You can find lots of info online, which is great if your GP (I’m assuming you’re in the UK) isn’t very helpful, but what you really need is an investigation into what’s going on, and no amount of online info will give you that, because gynae symptoms can be quite vague with a big crossover with digestive ailments. Unfortunately, endometriosis can be a sort of ‘diagnosis of exclusion’ - they exclude the other stuff that could be causing the symptoms, so assume that it’s the endo causing them. This is also because some people have widespread evidence of endo on laparoscopic examination, but few symptoms (it’s often an ‘incidental finding - ie it’s found when they’re looking in there at other stuff, but hasn’t caused problems), whereas some people have acute symptoms but little visible endometriosis on exam.

It’s a fucker of a condition, but it’s not the end of the world (because you don’t know how it will progress), and it doesn’t automatically mean that you won’t be able to conceive. There are lots of options, all of which have their own drawbacks and benefits - it’s a case of suck it and see, unfortunately.

I ended up having a hysterectomy in my 40s, and while that’s not without consequences, I’m glad I did that.

Ask for a referral.

[Pinkstars2501]

Late to the party here, but I have stage 3 Endo, my experience:

Started symptoms from aged 15/16. I remember the first time very vividly. It felt like someone stabbed me up the vagina, no exaggeration. From then on, every month my periods were like actual labour. I have extreme bloat, back ache, leg pain, chronic fatigue, nausea. All for about three days at the start of my periods. My periods are probably lower than most- 7/10 days.
I went to the doctors every year for 16 years and finally got a scan and ca125 bloods done in 2018 which shows a mass in my pelvis 10cmx5cmx5cm.
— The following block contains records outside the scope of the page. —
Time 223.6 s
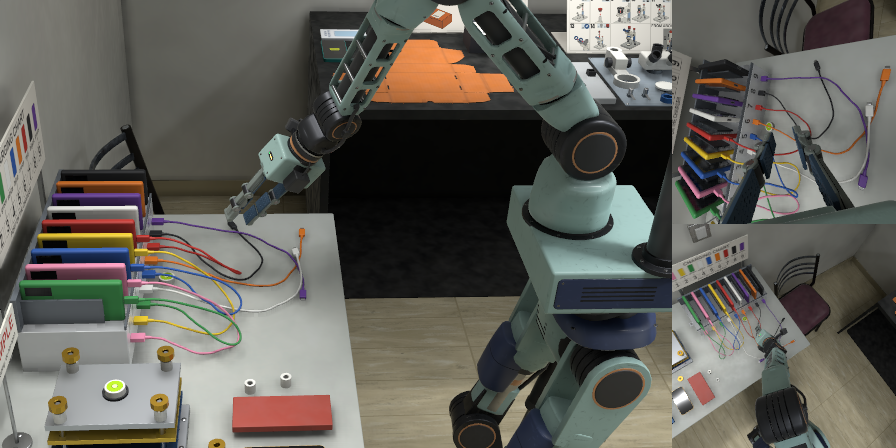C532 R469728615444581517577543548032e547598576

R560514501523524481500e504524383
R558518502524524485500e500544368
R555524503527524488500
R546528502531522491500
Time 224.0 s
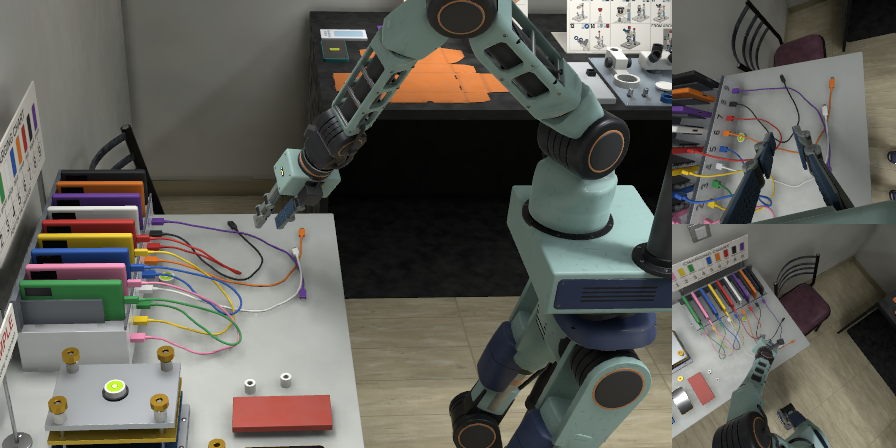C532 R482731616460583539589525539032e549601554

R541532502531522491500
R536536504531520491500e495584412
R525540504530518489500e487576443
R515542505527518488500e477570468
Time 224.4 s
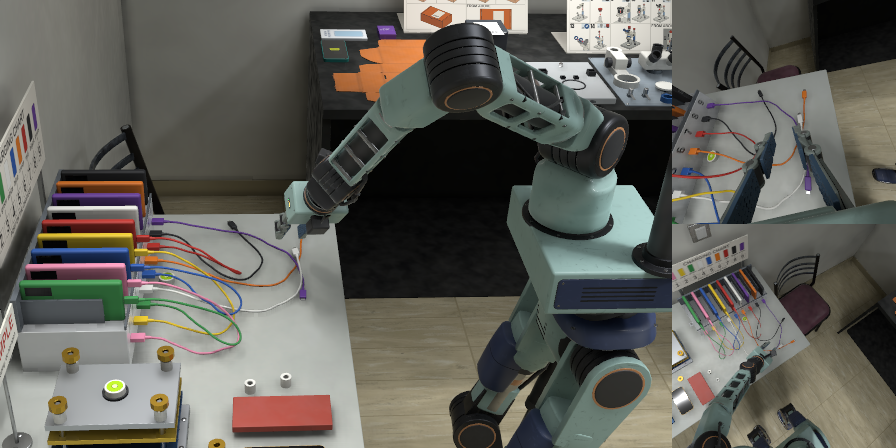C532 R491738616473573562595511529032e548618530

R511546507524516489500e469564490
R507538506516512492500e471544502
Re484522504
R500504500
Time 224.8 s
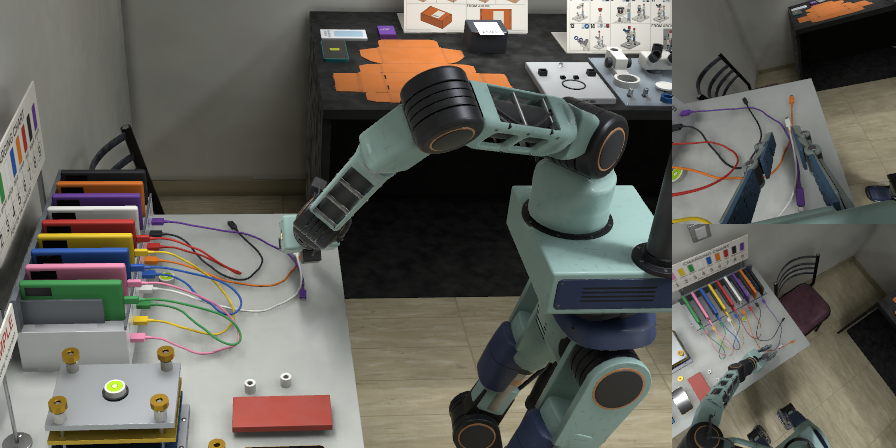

Doctor then got me a consultant who did a laparoscopy and diagnosed me with stage 3 Endo and a frozen pelvis. Sent biopsies off which were clear thank god.

All that after being told for 17 years that it was just a bad period.

Due to us not having kids and not me not wanting hysterectomy because it's not a cure, and I still hope a miracle will happen, I'm just told to manage it. I use codeine, paracetamol, ibuprofen, tranexamic acid, hot water bottles and hot baths. I do find that if my pain starts up when I'm at work, I can keep going with lots of pills, if I'm sat at home then it's man down for 3 days and I can't do anything. I still consider myself lucky because some women have pain 24/7.

[Notchangednametoday]

Symptoms started 15/16 put on pill due to heavy periods. When I was 20 I had an ovarian cyst during laparoscopy I was also diagnosed with Endo. Had surgery at that time & further surgery when I was 24. I then fell pregnant with my 1st child. Further surgery 6 years later followed by 2nd pregnancy. 5 years later more surgery and mirena coil (best decision ever) I have now had coil for 5 years due for a new one.
So diagnosed 22 years ago. During my last surgery 5 years ago I do have a lot of scar tissue damage and recommendation is possible future hysterectomy- I don’t want any more children but would like to avoid major surgery. Hoping another coil will get me over the menopause.
Symptoms are very heavy periods, short cycle. Awful pain in lower pelvic area and back ache. Couldn’t sit at a desk all day, sickness and general tiredness - coil has been life changing for me!